The melons were, in fact, fabulous.
After Sal left, insisting on taking the plates and basket back to the main kitchen for me, I curled up on the deep little love seat by the empty fireplace and tried to read. But my mind kept wandering, distracted by thoughts of thick thighs and tight abs.
I didn’t know what the hell was the matter with me. I’d seen naked men before. Hell, Saint had the body of a god, and we did endless scenes together half-naked without me even blinking.
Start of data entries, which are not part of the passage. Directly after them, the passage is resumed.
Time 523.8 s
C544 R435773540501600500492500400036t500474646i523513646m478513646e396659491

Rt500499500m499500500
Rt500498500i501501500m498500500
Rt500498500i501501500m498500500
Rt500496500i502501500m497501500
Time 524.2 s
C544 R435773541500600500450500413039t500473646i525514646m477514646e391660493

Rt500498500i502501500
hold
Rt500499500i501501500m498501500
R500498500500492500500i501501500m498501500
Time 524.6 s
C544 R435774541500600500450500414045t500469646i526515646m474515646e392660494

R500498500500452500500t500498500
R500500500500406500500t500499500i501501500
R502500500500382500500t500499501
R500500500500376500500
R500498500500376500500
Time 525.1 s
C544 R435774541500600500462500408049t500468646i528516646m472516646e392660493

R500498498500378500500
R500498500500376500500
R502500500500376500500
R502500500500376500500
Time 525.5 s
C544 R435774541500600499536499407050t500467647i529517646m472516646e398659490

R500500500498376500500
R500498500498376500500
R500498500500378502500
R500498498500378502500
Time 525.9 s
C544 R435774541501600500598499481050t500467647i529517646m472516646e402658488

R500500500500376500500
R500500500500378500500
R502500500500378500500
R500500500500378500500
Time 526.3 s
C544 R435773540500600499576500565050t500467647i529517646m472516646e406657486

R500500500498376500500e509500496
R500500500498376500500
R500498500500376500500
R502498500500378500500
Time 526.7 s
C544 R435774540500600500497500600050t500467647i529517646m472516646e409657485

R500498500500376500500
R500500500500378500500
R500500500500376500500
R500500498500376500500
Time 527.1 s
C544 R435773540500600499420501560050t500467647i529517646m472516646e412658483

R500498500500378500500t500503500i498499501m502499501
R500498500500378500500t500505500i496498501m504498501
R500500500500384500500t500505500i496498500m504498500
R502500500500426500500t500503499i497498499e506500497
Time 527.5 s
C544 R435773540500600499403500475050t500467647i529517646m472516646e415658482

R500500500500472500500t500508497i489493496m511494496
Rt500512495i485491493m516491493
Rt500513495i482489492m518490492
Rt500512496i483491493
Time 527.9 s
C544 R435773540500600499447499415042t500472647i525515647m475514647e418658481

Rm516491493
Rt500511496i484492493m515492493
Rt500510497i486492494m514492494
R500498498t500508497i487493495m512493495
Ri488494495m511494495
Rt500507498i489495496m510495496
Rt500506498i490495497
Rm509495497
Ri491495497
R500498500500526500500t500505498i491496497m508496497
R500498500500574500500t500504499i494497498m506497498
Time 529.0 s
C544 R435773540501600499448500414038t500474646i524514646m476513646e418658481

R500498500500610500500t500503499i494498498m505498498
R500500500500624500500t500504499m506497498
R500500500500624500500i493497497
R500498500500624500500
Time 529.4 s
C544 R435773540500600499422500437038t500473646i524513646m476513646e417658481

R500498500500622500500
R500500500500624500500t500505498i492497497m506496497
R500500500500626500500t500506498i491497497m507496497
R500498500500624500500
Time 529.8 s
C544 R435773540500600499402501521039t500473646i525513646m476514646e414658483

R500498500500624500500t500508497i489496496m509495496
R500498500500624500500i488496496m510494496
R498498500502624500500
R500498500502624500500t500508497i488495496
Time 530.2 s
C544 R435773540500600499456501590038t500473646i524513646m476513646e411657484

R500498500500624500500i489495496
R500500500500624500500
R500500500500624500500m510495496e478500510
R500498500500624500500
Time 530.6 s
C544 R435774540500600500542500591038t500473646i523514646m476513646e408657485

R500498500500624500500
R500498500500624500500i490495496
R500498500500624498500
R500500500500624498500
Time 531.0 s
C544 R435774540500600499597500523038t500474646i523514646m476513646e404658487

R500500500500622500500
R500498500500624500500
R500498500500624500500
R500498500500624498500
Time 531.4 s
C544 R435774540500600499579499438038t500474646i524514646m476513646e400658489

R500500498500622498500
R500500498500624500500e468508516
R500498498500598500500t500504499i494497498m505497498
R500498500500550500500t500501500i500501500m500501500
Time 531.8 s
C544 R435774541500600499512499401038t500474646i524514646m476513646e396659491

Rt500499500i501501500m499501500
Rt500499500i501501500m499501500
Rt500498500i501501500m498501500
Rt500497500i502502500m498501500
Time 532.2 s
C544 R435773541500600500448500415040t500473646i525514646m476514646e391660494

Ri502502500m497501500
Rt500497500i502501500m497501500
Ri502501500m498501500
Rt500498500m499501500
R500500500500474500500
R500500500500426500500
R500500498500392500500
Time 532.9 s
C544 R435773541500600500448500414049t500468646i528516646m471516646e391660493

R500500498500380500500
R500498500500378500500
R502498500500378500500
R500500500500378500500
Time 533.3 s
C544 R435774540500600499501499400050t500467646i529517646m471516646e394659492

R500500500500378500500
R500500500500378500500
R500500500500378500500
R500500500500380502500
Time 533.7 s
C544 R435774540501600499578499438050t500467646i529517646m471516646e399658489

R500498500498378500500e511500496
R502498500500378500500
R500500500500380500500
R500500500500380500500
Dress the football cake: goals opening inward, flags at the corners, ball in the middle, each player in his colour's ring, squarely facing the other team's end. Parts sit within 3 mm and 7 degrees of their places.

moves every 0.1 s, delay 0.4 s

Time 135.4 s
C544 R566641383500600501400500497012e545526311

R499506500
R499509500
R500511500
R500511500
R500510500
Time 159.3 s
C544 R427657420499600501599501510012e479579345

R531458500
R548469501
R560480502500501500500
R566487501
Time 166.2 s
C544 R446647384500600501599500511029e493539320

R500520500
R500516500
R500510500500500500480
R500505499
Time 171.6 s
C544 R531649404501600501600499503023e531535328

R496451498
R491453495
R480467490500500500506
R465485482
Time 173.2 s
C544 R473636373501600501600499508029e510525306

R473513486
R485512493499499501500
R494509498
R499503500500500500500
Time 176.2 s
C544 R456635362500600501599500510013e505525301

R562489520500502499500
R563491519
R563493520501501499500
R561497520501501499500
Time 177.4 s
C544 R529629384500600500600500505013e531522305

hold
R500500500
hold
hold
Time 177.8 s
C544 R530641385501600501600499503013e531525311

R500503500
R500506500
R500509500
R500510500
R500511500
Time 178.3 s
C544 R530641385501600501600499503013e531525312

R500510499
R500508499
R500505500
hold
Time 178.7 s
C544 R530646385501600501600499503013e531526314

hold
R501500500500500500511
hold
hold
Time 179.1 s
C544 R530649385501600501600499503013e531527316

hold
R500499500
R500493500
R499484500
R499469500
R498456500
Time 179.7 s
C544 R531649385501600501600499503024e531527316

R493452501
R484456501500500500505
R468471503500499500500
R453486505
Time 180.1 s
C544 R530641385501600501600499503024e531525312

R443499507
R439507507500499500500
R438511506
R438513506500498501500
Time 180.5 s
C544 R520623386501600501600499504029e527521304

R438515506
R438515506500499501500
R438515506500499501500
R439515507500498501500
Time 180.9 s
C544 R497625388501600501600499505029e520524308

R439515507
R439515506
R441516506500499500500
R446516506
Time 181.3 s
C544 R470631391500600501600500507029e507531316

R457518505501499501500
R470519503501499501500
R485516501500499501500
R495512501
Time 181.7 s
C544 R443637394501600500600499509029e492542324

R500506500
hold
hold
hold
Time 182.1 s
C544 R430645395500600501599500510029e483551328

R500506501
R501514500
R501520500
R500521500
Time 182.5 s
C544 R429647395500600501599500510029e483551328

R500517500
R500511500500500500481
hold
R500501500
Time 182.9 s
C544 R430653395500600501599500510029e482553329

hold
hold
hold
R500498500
He was just scenery as far as I was concerned. Greg the asshole had a spectacular body as well, one I appreciated just fine—well, before I found out it was inhabited by a cheating dickhead.
But this hot, pulsing memory of Lucian naked disturbed the hell out of me. I wanted to touch him. I wanted to run my tongue up the neat valley between his abs to collect those drops of water, put my mouth on his tight nipple and flick it, make him groan and shudder.
“Oh, for crying out loud,” I exclaimed, tossing my Kindle aside and getting up. Reading was a lost cause. I needed air.
Since I couldn’t get the image of Lucian out of my head, I would exorcise it by facing the scene of the crime; I would go swimming. Maybe a cool dunk in water would wash away my sin of voyeurism.
Deciding to ignore the bikinis I’d brought, I put on a conservative pale-blue retro one-piece that I could swim in without worrying about anything riding up or slipping. I was well aware of the hypocrisy of not wanting to flaunt my body to any potential observers when I was guilty of gawking the night before. But I wasn’t trying to get attention. I wanted to swim.
Sure you do, Em. Keep telling yourself that’s all you want.
I told my inner voice to shut the hell up and slipped a yellow sundress over my head. Slathered in sunscreen and floppy hat firmly in place, I grabbed my pool bag and headed out.